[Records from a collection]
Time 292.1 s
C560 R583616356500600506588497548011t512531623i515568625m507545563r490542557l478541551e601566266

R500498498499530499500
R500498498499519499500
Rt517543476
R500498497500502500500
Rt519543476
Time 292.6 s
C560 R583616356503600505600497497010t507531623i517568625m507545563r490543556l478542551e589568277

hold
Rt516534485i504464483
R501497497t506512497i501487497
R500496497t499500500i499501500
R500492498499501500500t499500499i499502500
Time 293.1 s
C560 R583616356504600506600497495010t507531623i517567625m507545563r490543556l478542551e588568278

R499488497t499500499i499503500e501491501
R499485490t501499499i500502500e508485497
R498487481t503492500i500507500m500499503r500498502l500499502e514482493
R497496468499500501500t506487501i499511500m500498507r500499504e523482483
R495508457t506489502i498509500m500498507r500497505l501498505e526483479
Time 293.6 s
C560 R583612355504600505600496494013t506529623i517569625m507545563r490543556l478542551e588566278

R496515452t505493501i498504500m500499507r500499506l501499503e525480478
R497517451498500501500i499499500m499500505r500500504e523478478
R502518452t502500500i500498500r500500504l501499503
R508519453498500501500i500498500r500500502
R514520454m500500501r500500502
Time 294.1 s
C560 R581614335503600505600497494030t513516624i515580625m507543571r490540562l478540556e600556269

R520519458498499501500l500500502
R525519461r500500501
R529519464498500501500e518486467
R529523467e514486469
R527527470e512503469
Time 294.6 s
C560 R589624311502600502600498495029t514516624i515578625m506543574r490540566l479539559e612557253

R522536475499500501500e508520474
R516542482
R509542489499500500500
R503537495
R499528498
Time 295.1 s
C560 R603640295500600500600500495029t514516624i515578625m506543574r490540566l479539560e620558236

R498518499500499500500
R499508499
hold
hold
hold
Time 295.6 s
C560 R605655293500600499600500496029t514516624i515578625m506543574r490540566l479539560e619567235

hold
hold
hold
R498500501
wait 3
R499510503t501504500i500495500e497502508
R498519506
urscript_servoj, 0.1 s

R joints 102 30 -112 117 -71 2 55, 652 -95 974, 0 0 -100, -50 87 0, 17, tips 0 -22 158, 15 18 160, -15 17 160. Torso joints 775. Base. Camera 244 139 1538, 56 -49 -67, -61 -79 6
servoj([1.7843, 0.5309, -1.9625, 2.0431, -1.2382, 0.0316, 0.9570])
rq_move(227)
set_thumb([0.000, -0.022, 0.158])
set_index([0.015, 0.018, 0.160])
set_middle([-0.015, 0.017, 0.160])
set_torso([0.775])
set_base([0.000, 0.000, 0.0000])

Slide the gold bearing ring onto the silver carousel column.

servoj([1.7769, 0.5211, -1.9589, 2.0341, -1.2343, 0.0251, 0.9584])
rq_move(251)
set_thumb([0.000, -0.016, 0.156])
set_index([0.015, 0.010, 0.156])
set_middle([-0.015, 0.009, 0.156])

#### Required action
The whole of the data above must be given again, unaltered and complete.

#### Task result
Time 292.1 s
C560 R583616356500600506588497548011t512531623i515568625m507545563r490542557l478541551e601566266

R500498498499530499500
R500498498499519499500
Rt517543476
R500498497500502500500
Rt519543476
Time 292.6 s
C560 R583616356503600505600497497010t507531623i517568625m507545563r490543556l478542551e589568277

hold
Rt516534485i504464483
R501497497t506512497i501487497
R500496497t499500500i499501500
R500492498499501500500t499500499i499502500
Time 293.1 s
C560 R583616356504600506600497495010t507531623i517567625m507545563r490543556l478542551e588568278

R499488497t499500499i499503500e501491501
R499485490t501499499i500502500e508485497
R498487481t503492500i500507500m500499503r500498502l500499502e514482493
R497496468499500501500t506487501i499511500m500498507r500499504e523482483
R495508457t506489502i498509500m500498507r500497505l501498505e526483479
Time 293.6 s
C560 R583612355504600505600496494013t506529623i517569625m507545563r490543556l478542551e588566278

R496515452t505493501i498504500m500499507r500499506l501499503e525480478
R497517451498500501500i499499500m499500505r500500504e523478478
R502518452t502500500i500498500r500500504l501499503
R508519453498500501500i500498500r500500502
R514520454m500500501r500500502
Time 294.1 s
C560 R581614335503600505600497494030t513516624i515580625m507543571r490540562l478540556e600556269

R520519458498499501500l500500502
R525519461r500500501
R529519464498500501500e518486467
R529523467e514486469
R527527470e512503469
Time 294.6 s
C560 R589624311502600502600498495029t514516624i515578625m506543574r490540566l479539559e612557253

R522536475499500501500e508520474
R516542482
R509542489499500500500
R503537495
R499528498
Time 295.1 s
C560 R603640295500600500600500495029t514516624i515578625m506543574r490540566l479539560e620558236

R498518499500499500500
R499508499
hold
hold
hold
Time 295.6 s
C560 R605655293500600499600500496029t514516624i515578625m506543574r490540566l479539560e619567235

hold
hold
hold
R498500501
wait 3
R499510503t501504500i500495500e497502508
R498519506
urscript_servoj, 0.1 s

R joints 102 30 -112 117 -71 2 55, 652 -95 974, 0 0 -100, -50 87 0, 17, tips 0 -22 158, 15 18 160, -15 17 160. Torso joints 775. Base. Camera 244 139 1538, 56 -49 -67, -61 -79 6
servoj([1.7843, 0.5309, -1.9625, 2.0431, -1.2382, 0.0316, 0.9570])
rq_move(227)
set_thumb([0.000, -0.022, 0.158])
set_index([0.015, 0.018, 0.160])
set_middle([-0.015, 0.017, 0.160])
set_torso([0.775])
set_base([0.000, 0.000, 0.0000])

Slide the gold bearing ring onto the silver carousel column.

servoj([1.7769, 0.5211, -1.9589, 2.0341, -1.2343, 0.0251, 0.9584])
rq_move(251)
set_thumb([0.000, -0.016, 0.156])
set_index([0.015, 0.010, 0.156])
set_middle([-0.015, 0.009, 0.156])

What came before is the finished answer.